It’s been a crazy couple of years for Katie Harkin and Sky Larkin. A two year break, travel through 28 countries, line up change, and dalliances with other bands, including local Leeds pals Wild Beasts and Menace Beach. But it’s not these that influence new, and third, album Motto, released on Wichita, but rather an all-pervading sense of loss and love. Clearly battered and bruised, rather than cover those wounds with plasters they are here for all to hear, but, to use trite similes, more in a ‘what doesn’t kill you makes you stronger sense’ than that of ‘woe is me.’ Harkin has gone on record to say that the album is very much ‘about presence after loss,’ and sad circumstances that have gone on to inspire a record that is ‘pop on the surface with a darkness that the casual listener might not pick up on.’ She doesn’t do listeners justice, or underestimates the roar with which herself, Nile Marr, Sam Pryor and Nester Matthews deliver, and even the most casual listener will hear the angst and anger in this possessed and thunderous collection of tracks.
In many ways this is more of the same, but better. Since their formation in 2005, Sky Larkin have been a band of toiling bass lines, agitated riffs, seething vocals and hyperventilating discharges of drums. Opener Motto, and its matter of fact take on recent experiences, ‘I saw what I saw, saw what I saw/Did what I did’ is full of the trademark slashes of guitar, satisfying and invigorating, a grittier follow up to first single Loom where Katy’s cooing, winsome vocals beguiled the restless dynamism that it and the band thrives on.
On The Loyal Beat Katie is defiant in the presence of troubles, getting on with things the hard way as she repeats ‘there is no map for this, there is only surprise.’ The penultimate track Italics goes as dancey as Sky Larkin get, the strong rhythms that underpin the album going giddy, taking the punchy defiance to the dancefloor. Carve It Out is full of poppy melodies, whilst Frozen Summer bristles like an unexpected cold weekend, the revolving opening chords gently pummelling away before the trippier and trippier ‘summer of soul’ and the ‘big change’ it promises.

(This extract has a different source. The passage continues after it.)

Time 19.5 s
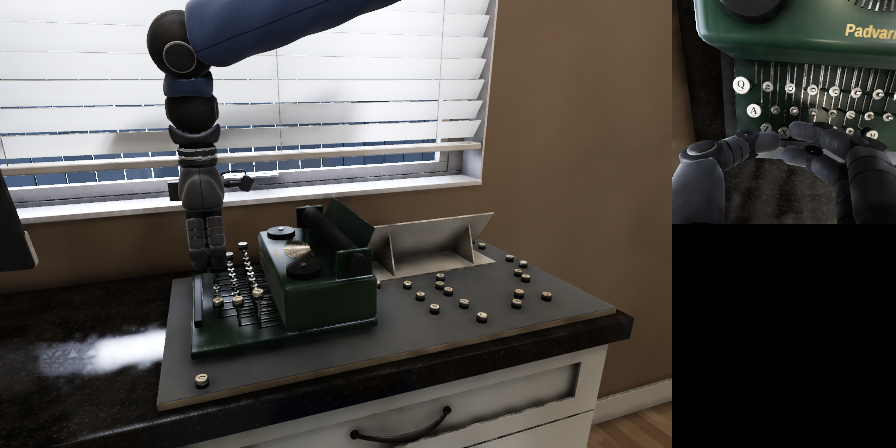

Even in the more laidback moments you are never far away from a brimming sense of impetuous and impassioned exhilaration about to break out. Overgrown is one such track, and there is the sense that the ‘horrid accident’ that she sings of must be forgotten, but never can be, threatening to kick back at any moment. Tarn is one of the more poignant moments caused by the ‘love on the radio’ that reminds of past ‘love from before’, but recognition that she has ‘dreams in my life’ that she must get on with – and excel at.
Simple scales are used to vibrant and wondrous effect, the potent cocktail of hammer like riffs and dazzling lyrics assassinating any resistance. Resistance that you would be foolish to even consider. ‘Can we carve it out/A life in the shape I care about?’ Katy asks. If anyone can carve out the future they want, it is Sky Larkin.